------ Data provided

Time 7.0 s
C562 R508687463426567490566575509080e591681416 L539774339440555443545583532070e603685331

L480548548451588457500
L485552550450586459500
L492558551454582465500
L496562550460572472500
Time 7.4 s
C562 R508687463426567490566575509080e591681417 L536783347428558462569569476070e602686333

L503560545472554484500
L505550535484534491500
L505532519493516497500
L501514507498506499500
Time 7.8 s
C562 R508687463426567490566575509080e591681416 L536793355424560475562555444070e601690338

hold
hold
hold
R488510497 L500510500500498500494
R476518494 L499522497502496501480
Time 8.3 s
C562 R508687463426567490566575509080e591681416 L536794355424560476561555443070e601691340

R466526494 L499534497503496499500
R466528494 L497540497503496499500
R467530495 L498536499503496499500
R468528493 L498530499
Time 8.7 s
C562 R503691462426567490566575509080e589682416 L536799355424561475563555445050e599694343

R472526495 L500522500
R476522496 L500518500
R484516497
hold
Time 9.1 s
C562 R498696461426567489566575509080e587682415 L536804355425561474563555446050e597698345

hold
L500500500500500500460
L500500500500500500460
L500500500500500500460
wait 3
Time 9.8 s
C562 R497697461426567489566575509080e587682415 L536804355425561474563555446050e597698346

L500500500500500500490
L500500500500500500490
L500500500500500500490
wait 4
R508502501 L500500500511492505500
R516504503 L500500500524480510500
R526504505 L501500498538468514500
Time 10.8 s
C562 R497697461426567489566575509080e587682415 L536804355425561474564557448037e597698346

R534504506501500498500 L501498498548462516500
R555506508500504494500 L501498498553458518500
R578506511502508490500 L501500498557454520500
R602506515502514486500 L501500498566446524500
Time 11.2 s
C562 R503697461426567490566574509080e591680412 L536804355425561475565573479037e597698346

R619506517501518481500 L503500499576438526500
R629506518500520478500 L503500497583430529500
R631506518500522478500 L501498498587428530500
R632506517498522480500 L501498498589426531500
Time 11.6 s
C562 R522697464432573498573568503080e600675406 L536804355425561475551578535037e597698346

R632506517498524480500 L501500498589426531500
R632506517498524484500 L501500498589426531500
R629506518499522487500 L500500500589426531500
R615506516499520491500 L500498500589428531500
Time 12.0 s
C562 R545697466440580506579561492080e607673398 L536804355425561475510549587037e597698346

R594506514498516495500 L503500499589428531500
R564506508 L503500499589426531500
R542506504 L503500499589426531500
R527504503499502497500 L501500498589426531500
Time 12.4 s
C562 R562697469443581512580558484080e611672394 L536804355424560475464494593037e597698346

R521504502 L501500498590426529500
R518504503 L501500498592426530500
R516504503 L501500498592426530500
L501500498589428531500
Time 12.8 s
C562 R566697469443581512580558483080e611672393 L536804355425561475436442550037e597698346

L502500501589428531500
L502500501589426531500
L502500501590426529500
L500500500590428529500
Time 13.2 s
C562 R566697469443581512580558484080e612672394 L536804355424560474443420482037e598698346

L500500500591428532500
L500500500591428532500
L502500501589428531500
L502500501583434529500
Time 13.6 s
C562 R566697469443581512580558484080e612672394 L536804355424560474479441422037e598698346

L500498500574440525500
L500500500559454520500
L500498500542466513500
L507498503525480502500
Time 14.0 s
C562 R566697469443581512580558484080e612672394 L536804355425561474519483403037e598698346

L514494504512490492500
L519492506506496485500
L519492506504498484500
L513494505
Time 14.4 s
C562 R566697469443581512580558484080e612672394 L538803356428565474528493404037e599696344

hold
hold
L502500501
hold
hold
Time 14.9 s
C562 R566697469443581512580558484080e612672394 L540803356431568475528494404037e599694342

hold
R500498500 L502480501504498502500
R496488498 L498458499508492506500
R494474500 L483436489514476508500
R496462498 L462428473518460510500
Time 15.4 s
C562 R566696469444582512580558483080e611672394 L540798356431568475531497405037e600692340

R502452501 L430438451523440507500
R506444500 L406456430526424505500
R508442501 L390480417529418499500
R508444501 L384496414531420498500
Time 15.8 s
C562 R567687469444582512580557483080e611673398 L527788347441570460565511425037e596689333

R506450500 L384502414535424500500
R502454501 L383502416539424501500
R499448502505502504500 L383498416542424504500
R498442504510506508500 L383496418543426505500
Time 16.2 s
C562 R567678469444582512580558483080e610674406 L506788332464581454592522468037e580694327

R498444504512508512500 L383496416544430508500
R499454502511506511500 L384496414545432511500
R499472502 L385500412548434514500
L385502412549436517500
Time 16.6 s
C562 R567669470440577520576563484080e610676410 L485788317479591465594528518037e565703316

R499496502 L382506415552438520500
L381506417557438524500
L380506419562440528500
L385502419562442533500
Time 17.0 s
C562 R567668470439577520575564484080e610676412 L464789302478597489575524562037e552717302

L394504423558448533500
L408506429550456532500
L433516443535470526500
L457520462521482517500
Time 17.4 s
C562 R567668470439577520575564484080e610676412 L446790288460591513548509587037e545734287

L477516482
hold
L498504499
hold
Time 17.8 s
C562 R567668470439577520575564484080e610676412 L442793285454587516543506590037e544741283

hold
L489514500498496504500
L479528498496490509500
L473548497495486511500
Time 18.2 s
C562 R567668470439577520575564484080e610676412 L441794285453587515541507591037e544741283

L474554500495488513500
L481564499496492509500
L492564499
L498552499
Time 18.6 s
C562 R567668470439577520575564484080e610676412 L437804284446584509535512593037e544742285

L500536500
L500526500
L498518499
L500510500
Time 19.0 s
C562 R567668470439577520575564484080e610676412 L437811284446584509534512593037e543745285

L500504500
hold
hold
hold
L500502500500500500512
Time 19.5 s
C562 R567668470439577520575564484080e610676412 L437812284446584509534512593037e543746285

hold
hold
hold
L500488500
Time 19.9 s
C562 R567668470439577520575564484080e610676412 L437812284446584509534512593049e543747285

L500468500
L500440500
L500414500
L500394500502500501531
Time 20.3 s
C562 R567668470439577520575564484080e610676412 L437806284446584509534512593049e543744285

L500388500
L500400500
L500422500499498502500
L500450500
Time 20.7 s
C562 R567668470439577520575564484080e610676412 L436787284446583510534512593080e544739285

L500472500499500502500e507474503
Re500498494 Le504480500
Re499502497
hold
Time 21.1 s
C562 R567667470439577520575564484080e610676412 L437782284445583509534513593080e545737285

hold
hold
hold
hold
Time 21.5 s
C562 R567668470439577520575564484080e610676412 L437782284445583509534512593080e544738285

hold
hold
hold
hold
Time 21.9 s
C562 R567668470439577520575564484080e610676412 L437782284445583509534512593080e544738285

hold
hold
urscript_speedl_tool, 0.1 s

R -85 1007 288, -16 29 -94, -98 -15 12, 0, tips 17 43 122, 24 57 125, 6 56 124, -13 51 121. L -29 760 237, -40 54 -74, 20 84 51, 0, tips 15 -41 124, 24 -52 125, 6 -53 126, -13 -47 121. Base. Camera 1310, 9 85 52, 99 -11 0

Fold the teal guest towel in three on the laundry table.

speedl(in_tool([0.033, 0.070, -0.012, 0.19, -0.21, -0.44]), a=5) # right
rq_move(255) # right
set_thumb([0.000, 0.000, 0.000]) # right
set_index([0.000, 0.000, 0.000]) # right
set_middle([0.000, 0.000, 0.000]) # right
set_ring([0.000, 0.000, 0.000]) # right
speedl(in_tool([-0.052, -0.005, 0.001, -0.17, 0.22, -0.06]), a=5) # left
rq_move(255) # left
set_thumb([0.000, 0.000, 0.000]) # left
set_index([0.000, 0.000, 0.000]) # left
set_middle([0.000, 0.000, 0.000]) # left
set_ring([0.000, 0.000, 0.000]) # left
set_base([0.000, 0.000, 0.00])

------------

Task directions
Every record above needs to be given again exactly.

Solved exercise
Time 7.0 s
C562 R508687463426567490566575509080e591681416 L539774339440555443545583532070e603685331

L480548548451588457500
L485552550450586459500
L492558551454582465500
L496562550460572472500
Time 7.4 s
C562 R508687463426567490566575509080e591681417 L536783347428558462569569476070e602686333

L503560545472554484500
L505550535484534491500
L505532519493516497500
L501514507498506499500
Time 7.8 s
C562 R508687463426567490566575509080e591681416 L536793355424560475562555444070e601690338

hold
hold
hold
R488510497 L500510500500498500494
R476518494 L499522497502496501480
Time 8.3 s
C562 R508687463426567490566575509080e591681416 L536794355424560476561555443070e601691340

R466526494 L499534497503496499500
R466528494 L497540497503496499500
R467530495 L498536499503496499500
R468528493 L498530499
Time 8.7 s
C562 R503691462426567490566575509080e589682416 L536799355424561475563555445050e599694343

R472526495 L500522500
R476522496 L500518500
R484516497
hold
Time 9.1 s
C562 R498696461426567489566575509080e587682415 L536804355425561474563555446050e597698345

hold
L500500500500500500460
L500500500500500500460
L500500500500500500460
wait 3
Time 9.8 s
C562 R497697461426567489566575509080e587682415 L536804355425561474563555446050e597698346

L500500500500500500490
L500500500500500500490
L500500500500500500490
wait 4
R508502501 L500500500511492505500
R516504503 L500500500524480510500
R526504505 L501500498538468514500
Time 10.8 s
C562 R497697461426567489566575509080e587682415 L536804355425561474564557448037e597698346

R534504506501500498500 L501498498548462516500
R555506508500504494500 L501498498553458518500
R578506511502508490500 L501500498557454520500
R602506515502514486500 L501500498566446524500
Time 11.2 s
C562 R503697461426567490566574509080e591680412 L536804355425561475565573479037e597698346

R619506517501518481500 L503500499576438526500
R629506518500520478500 L503500497583430529500
R631506518500522478500 L501498498587428530500
R632506517498522480500 L501498498589426531500
Time 11.6 s
C562 R522697464432573498573568503080e600675406 L536804355425561475551578535037e597698346

R632506517498524480500 L501500498589426531500
R632506517498524484500 L501500498589426531500
R629506518499522487500 L500500500589426531500
R615506516499520491500 L500498500589428531500
Time 12.0 s
C562 R545697466440580506579561492080e607673398 L536804355425561475510549587037e597698346

R594506514498516495500 L503500499589428531500
R564506508 L503500499589426531500
R542506504 L503500499589426531500
R527504503499502497500 L501500498589426531500
Time 12.4 s
C562 R562697469443581512580558484080e611672394 L536804355424560475464494593037e597698346

R521504502 L501500498590426529500
R518504503 L501500498592426530500
R516504503 L501500498592426530500
L501500498589428531500
Time 12.8 s
C562 R566697469443581512580558483080e611672393 L536804355425561475436442550037e597698346

L502500501589428531500
L502500501589426531500
L502500501590426529500
L500500500590428529500
Time 13.2 s
C562 R566697469443581512580558484080e612672394 L536804355424560474443420482037e598698346

L500500500591428532500
L500500500591428532500
L502500501589428531500
L502500501583434529500
Time 13.6 s
C562 R566697469443581512580558484080e612672394 L536804355424560474479441422037e598698346

L500498500574440525500
L500500500559454520500
L500498500542466513500
L507498503525480502500
Time 14.0 s
C562 R566697469443581512580558484080e612672394 L536804355425561474519483403037e598698346

L514494504512490492500
L519492506506496485500
L519492506504498484500
L513494505
Time 14.4 s
C562 R566697469443581512580558484080e612672394 L538803356428565474528493404037e599696344

hold
hold
L502500501
hold
hold
Time 14.9 s
C562 R566697469443581512580558484080e612672394 L540803356431568475528494404037e599694342

hold
R500498500 L502480501504498502500
R496488498 L498458499508492506500
R494474500 L483436489514476508500
R496462498 L462428473518460510500
Time 15.4 s
C562 R566696469444582512580558483080e611672394 L540798356431568475531497405037e600692340

R502452501 L430438451523440507500
R506444500 L406456430526424505500
R508442501 L390480417529418499500
R508444501 L384496414531420498500
Time 15.8 s
C562 R567687469444582512580557483080e611673398 L527788347441570460565511425037e596689333

R506450500 L384502414535424500500
R502454501 L383502416539424501500
R499448502505502504500 L383498416542424504500
R498442504510506508500 L383496418543426505500
Time 16.2 s
C562 R567678469444582512580558483080e610674406 L506788332464581454592522468037e580694327

R498444504512508512500 L383496416544430508500
R499454502511506511500 L384496414545432511500
R499472502 L385500412548434514500
L385502412549436517500
Time 16.6 s
C562 R567669470440577520576563484080e610676410 L485788317479591465594528518037e565703316

R499496502 L382506415552438520500
L381506417557438524500
L380506419562440528500
L385502419562442533500
Time 17.0 s
C562 R567668470439577520575564484080e610676412 L464789302478597489575524562037e552717302

L394504423558448533500
L408506429550456532500
L433516443535470526500
L457520462521482517500
Time 17.4 s
C562 R567668470439577520575564484080e610676412 L446790288460591513548509587037e545734287

L477516482
hold
L498504499
hold
Time 17.8 s
C562 R567668470439577520575564484080e610676412 L442793285454587516543506590037e544741283

hold
L489514500498496504500
L479528498496490509500
L473548497495486511500
Time 18.2 s
C562 R567668470439577520575564484080e610676412 L441794285453587515541507591037e544741283

L474554500495488513500
L481564499496492509500
L492564499
L498552499
Time 18.6 s
C562 R567668470439577520575564484080e610676412 L437804284446584509535512593037e544742285

L500536500
L500526500
L498518499
L500510500
Time 19.0 s
C562 R567668470439577520575564484080e610676412 L437811284446584509534512593037e543745285

L500504500
hold
hold
hold
L500502500500500500512
Time 19.5 s
C562 R567668470439577520575564484080e610676412 L437812284446584509534512593037e543746285

hold
hold
hold
L500488500
Time 19.9 s
C562 R567668470439577520575564484080e610676412 L437812284446584509534512593049e543747285

L500468500
L500440500
L500414500
L500394500502500501531
Time 20.3 s
C562 R567668470439577520575564484080e610676412 L437806284446584509534512593049e543744285

L500388500
L500400500
L500422500499498502500
L500450500
Time 20.7 s
C562 R567668470439577520575564484080e610676412 L436787284446583510534512593080e544739285

L500472500499500502500e507474503
Re500498494 Le504480500
Re499502497
hold
Time 21.1 s
C562 R567667470439577520575564484080e610676412 L437782284445583509534513593080e545737285

hold
hold
hold
hold
Time 21.5 s
C562 R567668470439577520575564484080e610676412 L437782284445583509534512593080e544738285

hold
hold
hold
hold
Time 21.9 s
C562 R567668470439577520575564484080e610676412 L437782284445583509534512593080e544738285

hold
hold
urscript_speedl_tool, 0.1 s

R -85 1007 288, -16 29 -94, -98 -15 12, 0, tips 17 43 122, 24 57 125, 6 56 124, -13 51 121. L -29 760 237, -40 54 -74, 20 84 51, 0, tips 15 -41 124, 24 -52 125, 6 -53 126, -13 -47 121. Base. Camera 1310, 9 85 52, 99 -11 0

Fold the teal guest towel in three on the laundry table.

speedl(in_tool([0.033, 0.070, -0.012, 0.19, -0.21, -0.44]), a=5) # right
rq_move(255) # right
set_thumb([0.000, 0.000, 0.000]) # right
set_index([0.000, 0.000, 0.000]) # right
set_middle([0.000, 0.000, 0.000]) # right
set_ring([0.000, 0.000, 0.000]) # right
speedl(in_tool([-0.052, -0.005, 0.001, -0.17, 0.22, -0.06]), a=5) # left
rq_move(255) # left
set_thumb([0.000, 0.000, 0.000]) # left
set_index([0.000, 0.000, 0.000]) # left
set_middle([0.000, 0.000, 0.000]) # left
set_ring([0.000, 0.000, 0.000]) # left
set_base([0.000, 0.000, 0.00])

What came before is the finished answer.